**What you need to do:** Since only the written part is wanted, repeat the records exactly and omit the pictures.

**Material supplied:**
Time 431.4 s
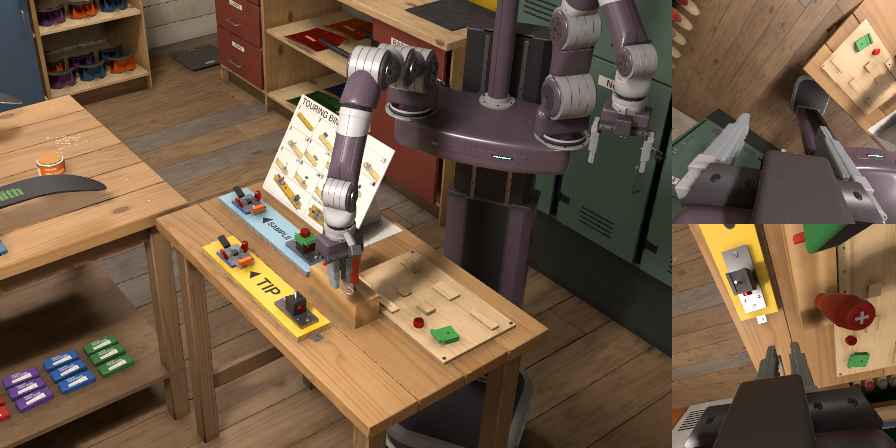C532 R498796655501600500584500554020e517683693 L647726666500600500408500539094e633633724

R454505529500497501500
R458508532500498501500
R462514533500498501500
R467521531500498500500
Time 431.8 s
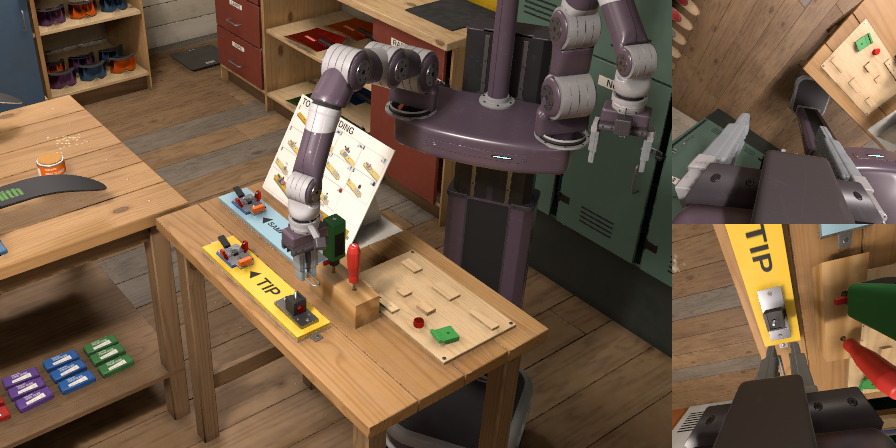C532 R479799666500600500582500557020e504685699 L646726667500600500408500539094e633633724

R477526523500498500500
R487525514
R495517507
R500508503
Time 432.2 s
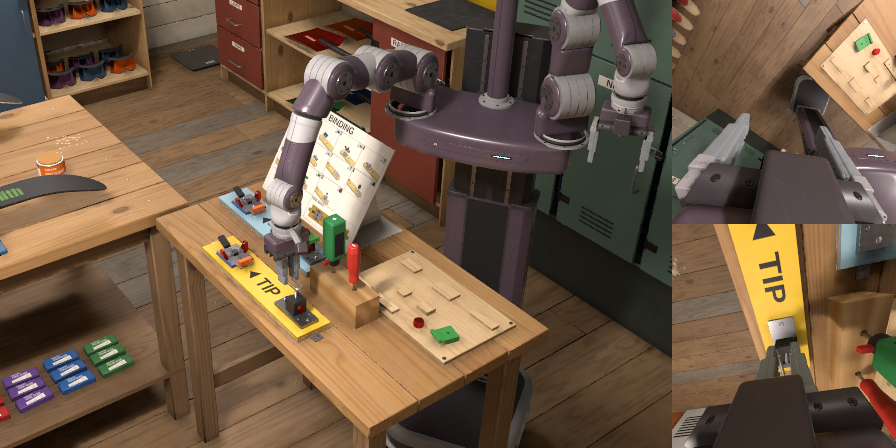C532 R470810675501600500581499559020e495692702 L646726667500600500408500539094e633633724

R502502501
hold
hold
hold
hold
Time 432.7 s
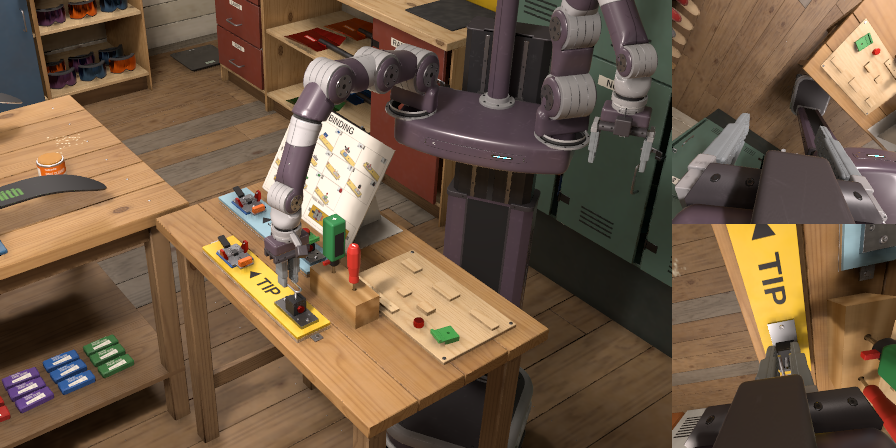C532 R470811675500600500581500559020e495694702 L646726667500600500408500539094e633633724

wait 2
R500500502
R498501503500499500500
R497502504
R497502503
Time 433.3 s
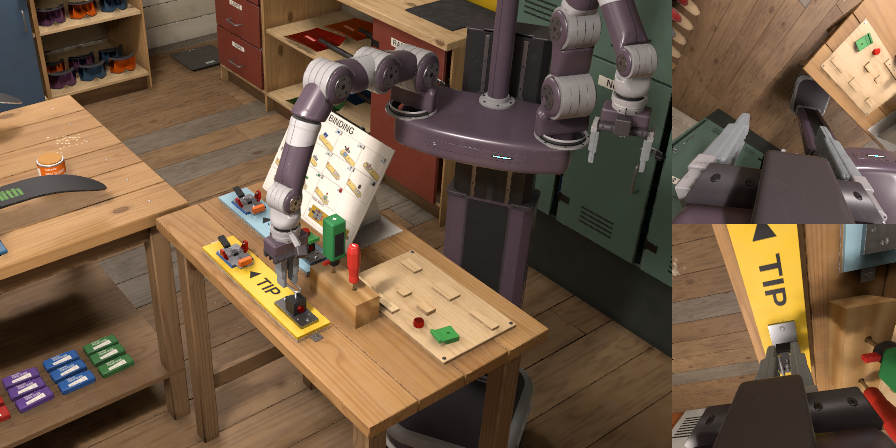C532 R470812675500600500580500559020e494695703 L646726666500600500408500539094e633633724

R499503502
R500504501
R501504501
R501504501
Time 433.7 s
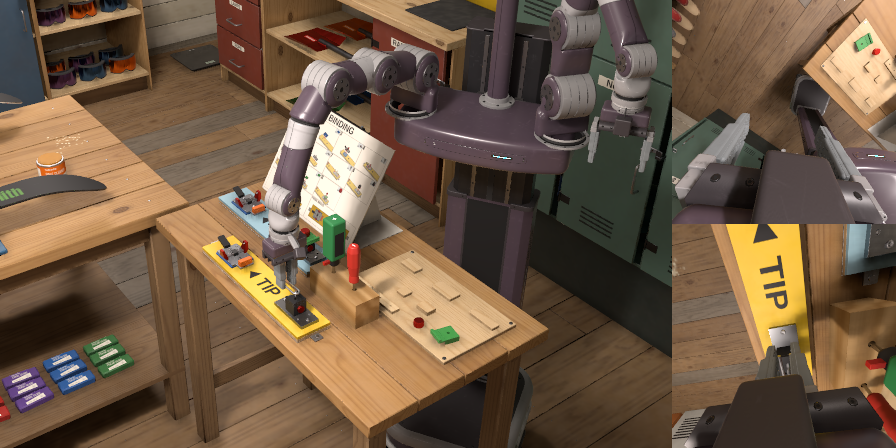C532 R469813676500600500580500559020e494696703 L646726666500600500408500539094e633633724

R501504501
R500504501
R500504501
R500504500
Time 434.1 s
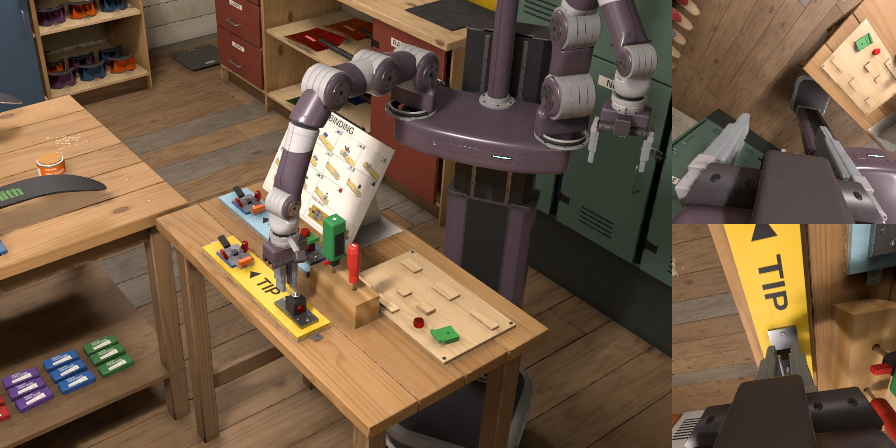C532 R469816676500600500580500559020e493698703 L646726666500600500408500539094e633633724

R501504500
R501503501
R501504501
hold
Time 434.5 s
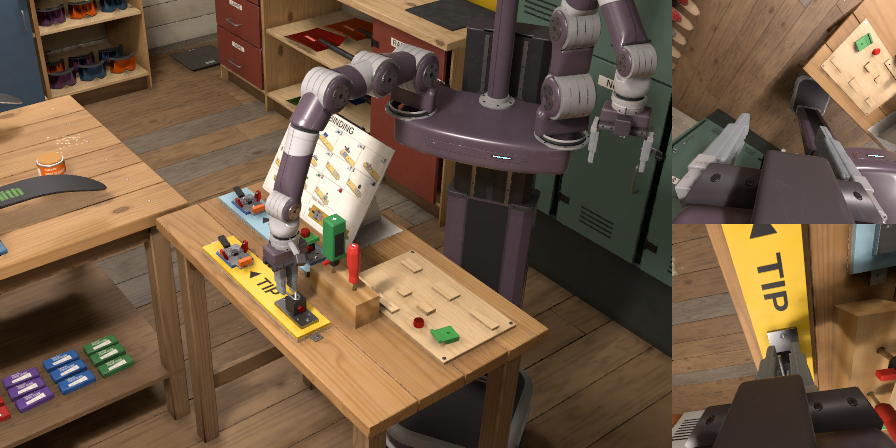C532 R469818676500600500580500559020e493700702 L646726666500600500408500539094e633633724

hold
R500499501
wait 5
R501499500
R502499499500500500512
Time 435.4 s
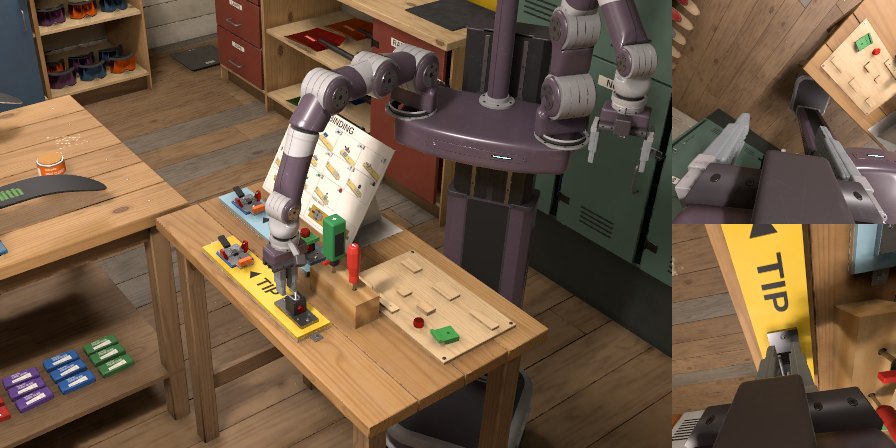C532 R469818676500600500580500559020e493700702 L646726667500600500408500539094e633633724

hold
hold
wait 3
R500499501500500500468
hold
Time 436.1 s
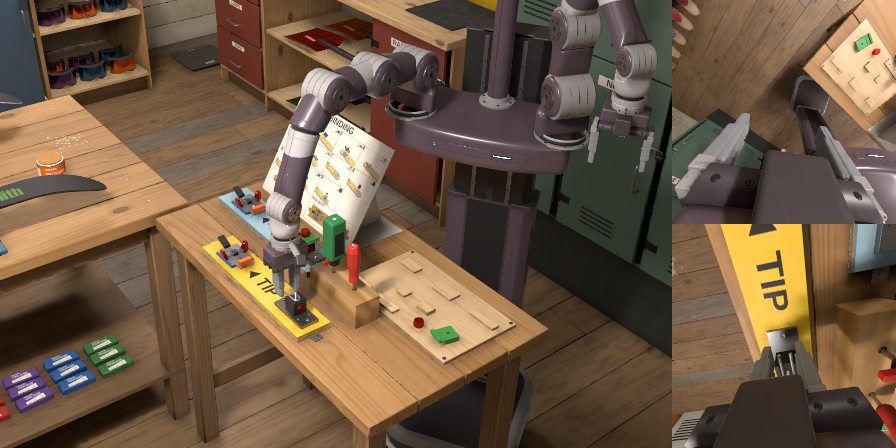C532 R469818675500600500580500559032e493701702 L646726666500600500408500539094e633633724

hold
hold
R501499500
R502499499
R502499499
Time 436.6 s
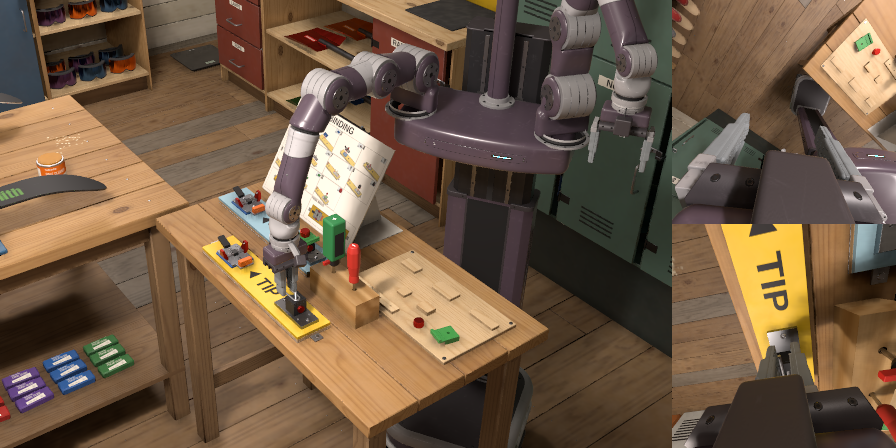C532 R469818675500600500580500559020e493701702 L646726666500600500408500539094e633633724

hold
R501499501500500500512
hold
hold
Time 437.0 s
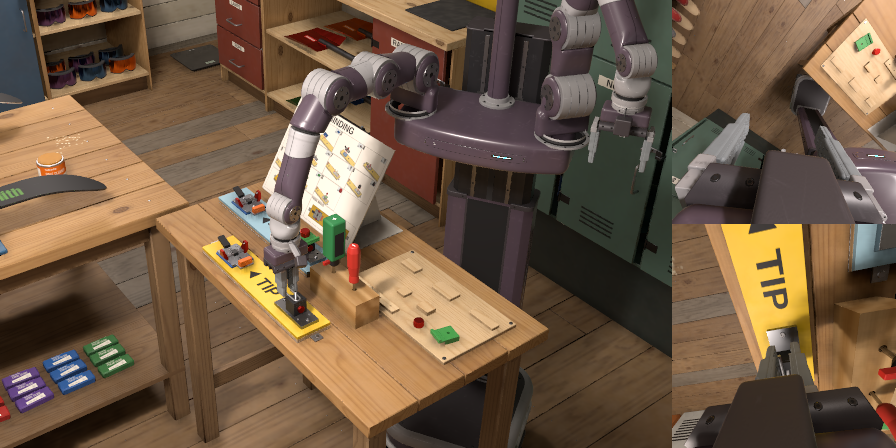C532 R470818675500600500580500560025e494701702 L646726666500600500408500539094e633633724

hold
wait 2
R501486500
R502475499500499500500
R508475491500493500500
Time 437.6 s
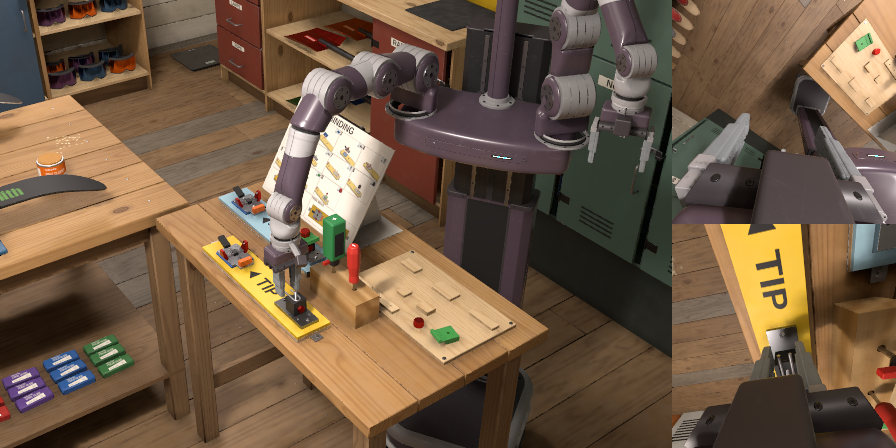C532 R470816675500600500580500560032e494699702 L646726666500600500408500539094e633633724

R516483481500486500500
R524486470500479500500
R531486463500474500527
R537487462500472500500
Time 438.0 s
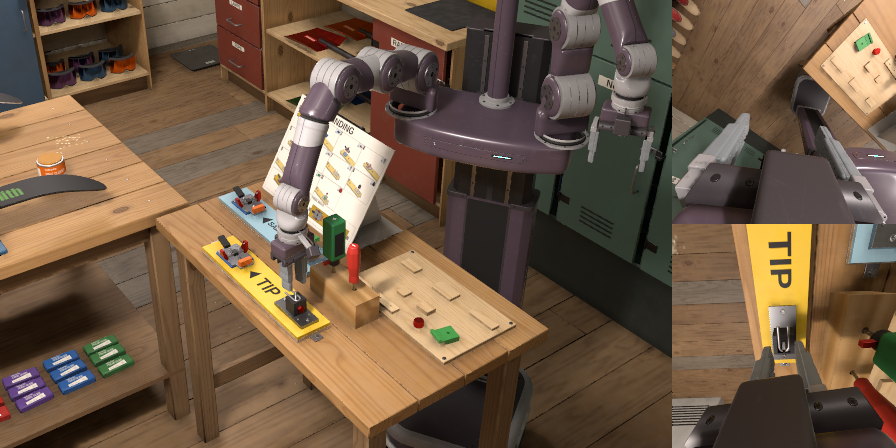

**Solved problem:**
Time 431.4 s
C532 R498796655501600500584500554020e517683693 L647726666500600500408500539094e633633724

R454505529500497501500
R458508532500498501500
R462514533500498501500
R467521531500498500500
Time 431.8 s
C532 R479799666500600500582500557020e504685699 L646726667500600500408500539094e633633724

R477526523500498500500
R487525514
R495517507
R500508503
Time 432.2 s
C532 R470810675501600500581499559020e495692702 L646726667500600500408500539094e633633724

R502502501
hold
hold
hold
hold
Time 432.7 s
C532 R470811675500600500581500559020e495694702 L646726667500600500408500539094e633633724

wait 2
R500500502
R498501503500499500500
R497502504
R497502503
Time 433.3 s
C532 R470812675500600500580500559020e494695703 L646726666500600500408500539094e633633724

R499503502
R500504501
R501504501
R501504501
Time 433.7 s
C532 R469813676500600500580500559020e494696703 L646726666500600500408500539094e633633724

R501504501
R500504501
R500504501
R500504500
Time 434.1 s
C532 R469816676500600500580500559020e493698703 L646726666500600500408500539094e633633724

R501504500
R501503501
R501504501
hold
Time 434.5 s
C532 R469818676500600500580500559020e493700702 L646726666500600500408500539094e633633724

hold
R500499501
wait 5
R501499500
R502499499500500500512
Time 435.4 s
C532 R469818676500600500580500559020e493700702 L646726667500600500408500539094e633633724

hold
hold
wait 3
R500499501500500500468
hold
Time 436.1 s
C532 R469818675500600500580500559032e493701702 L646726666500600500408500539094e633633724

hold
hold
R501499500
R502499499
R502499499
Time 436.6 s
C532 R469818675500600500580500559020e493701702 L646726666500600500408500539094e633633724

hold
R501499501500500500512
hold
hold
Time 437.0 s
C532 R470818675500600500580500560025e494701702 L646726666500600500408500539094e633633724

hold
wait 2
R501486500
R502475499500499500500
R508475491500493500500
Time 437.6 s
C532 R470816675500600500580500560032e494699702 L646726666500600500408500539094e633633724

R516483481500486500500
R524486470500479500500
R531486463500474500527
R537487462500472500500
Time 438.0 s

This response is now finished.